“What’s your cerebellum?”

I have met quite a few interesting people since my diagnosis of Cowden Syndrome and Lhermitte-duclos Disease.  And, to be honest, many of these “interesting” folks have been medical professionals.

I had blood drawn this week, and sometimes I mention to the staff my medical history (but only if it comes up in conversation).  The technician who drew my blood was new and I’d never seen her before.  We began to talk about my veins, whether I was hydrated (I was fasting), things like that.  I should have known things were going downhill fast when she began to push down hard on my arm.  I had to hold my tongue to not tell her a thing or two!

I know enough to tell them they need to use a butterfly needle, as I have deep veins and lots of scar tissue from the surgeries.  She didn’t like the fact that I told her that.  Then, as this continued I mentioned the brain tumors in my cerebellum and Lhermitte-duclos Disease she said, “What’s your cerebellum?”

I about lost my noodle.

I didn’t mention this to a restaurant worker, or a teacher, or a bus driver.  This conversation was with a person who works in the medical field.  Basic anatomy 101.  Kinda unnerving, to say the least.  Especially when I got home and saw my arm.




Just like riding a bicycle

These last few months I have had a nice break from medical appointments.  It’s been really nice, I must admit.

But as they say, when it rains it pours.

Not even counting oral surgery or losing my hubcap last month, I got slammed this week.  I got sick and I don’t mean a bit sick, I mean siiiiiiiiiiiiiiiiiick.  All week I needed to get my blood drawn for my endocrinologist appointment tomorrow morning; I was only able to crawl out of bed this morning to get that done today.  Also tomorrow morning, I have my oncology appointment.  After my blood draw appointment I had a thyroid ultrasound.  There was so much wailing and gnashing of teeth.  I could not stop coughing.  At all.  At one point during the exam the technician asked me, “How long have you been coughing like this?”  (Some of the medical people on my “team” don’t like me coughing too much since I the craniotomies.)

Thankfully, I powered through.  The doctor won’t have the report by tomorrow, but at least he can read the results online.  I best be ready because I feel a firestorm coming!

I would like to keep as much of my blood as I can, thank you!

What with all my surgeries these last few years, I am a bit partial to holding on to my blood.  I mean, I just am.  I realize that Cowden Syndrome comes with a lot of blood work (including managing my Vitamin D levels) and the other labs vary from time to time.  I have had to learn to be an empowered patient, or engaged patient, or electronic patient, basically any appropriate (medical) word beginning with “E” and in front of the word “patient” would be me.  🙂  I have to add that I still hate identifying myself as a patient though.

This morning I was due to get my levels of Vitamin D checked.

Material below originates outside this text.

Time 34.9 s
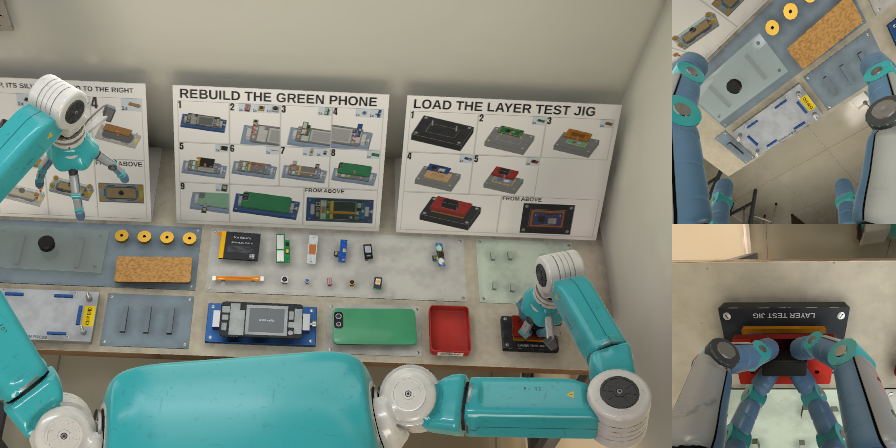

I am still unclear why it has been so wonky since before diagnosis, but it has been quite tough to get it stabilized.  (At one point I was on 150,000 IU’s of Vitamin D a week!  #TrueStory.)  Before I knew about brain tumors or rare genetic disorders, I remember that my Vitamin D level was 28.  I have been forced to learn a whole lotta stuff these last few years I know it’s better to have a higher level (but my current endocrinologist doesn’t want the level TOO high because then I am at risk for kidney stones, or something.)  Anyway, it’s been a very fine line getting this Vitamin D level worked out.

About a month ago, thankfully one of my doctors checked my level and it was 34.   Before this test, I remember it was almost 50.  Why the change?  What the heck is going on?  Thankfully I got ahold of the endocrinologist and he told me to take 50,000 IU once a week and then get my blood checked a month later (which was this week).

I went to the laboratory this morning and joked with the front desk woman that I “only had 1 lab this morning”.  She said, “Oh yeah, I know, huh.”  (NOTE:  The hospital staff in Radiology and Laboratory know me by first name.)  I told her which lab I was having done this morning (VITAMIN FREAKING D!) and which doctor.  I thought she was clear.  I was clear.  Come to find out she was clear as mud.

When I went back with the phlebotomist she took 5 vials from the drawer.  I thought it was rather odd to have so many, and mentioned it to her kind of matter-of-fact.  She then mentioned, “Cortisol (something)”, and I told her:

Me:  We aren’t doing those labs today.

P:  Oh, you’re not doing labs for Dr. B?

Me:  NO. I TOLD the woman up front that the labs were for Dr. S and ONLY Vitamin D.

P:  Hmmm.  OK, right?  OK, we’ll cancel.

Me:  I EVEN joked with her that I only had 1 lab today!

So the point to my story is this:  People make mistakes, people are human.  I get that.  But I never knew how much I had to be on top of my game before this life with 2 Rare Diseases.  Before, I would have just let her take those 5 vials of blood and never would have been the wiser, never asked a further question about it.

Now?  I am all about asking all the questions I want and need to.  And, everyone else better just deal with it.